Principal Component Loading and Scores

The principal component loading are the eigenvectors of the correlation matrix, ordered in terms of the size of the eigenvalues, and scaled by the square roots of the eigenvalues. They are the "loadings" of the variables on the principal component axes.

For a given variable, the vector sum of the loadings over all the components has a length of one. Generally, the largest loadings occur for the largest components, and the loadings for the last components are generally very small.

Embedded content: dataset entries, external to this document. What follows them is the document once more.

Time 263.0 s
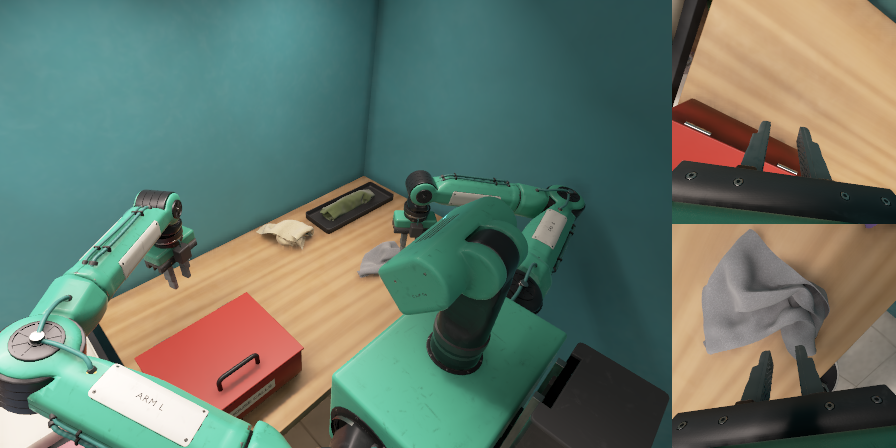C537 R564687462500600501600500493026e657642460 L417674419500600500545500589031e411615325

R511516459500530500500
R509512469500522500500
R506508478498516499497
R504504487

The "scores" describe the contribution of each principle component to each data point. The standardised data can be reconstituted from a matrix multiplication of the scores times the (transpose of the) loadings. Unlike the loadings, these values are not automatically normalised, and it can be useful, for display purposes, to re-scale them from 0 to 100 in order to more clearly show which components are most influential.

Varimax Normalization

The directions of the principle components are constrained by the fact that they are mutually orthogonal. Once the "dimensionality" of the data has been reduced by rejecting the contributions of a number of the lesser principal components, it is often possible to rotate the remaining axes to obtain a better "fit". One scheme which does this is know as "Kaiser’s varimax" scheme. It operates by moving each principal component axis so that the projections of each variable onto that axis are either near the extremities (a loading value of plus or minus one) or near the origin (a loading value of zero). This sometimes eases the interpretation of the data in terms of the original variables.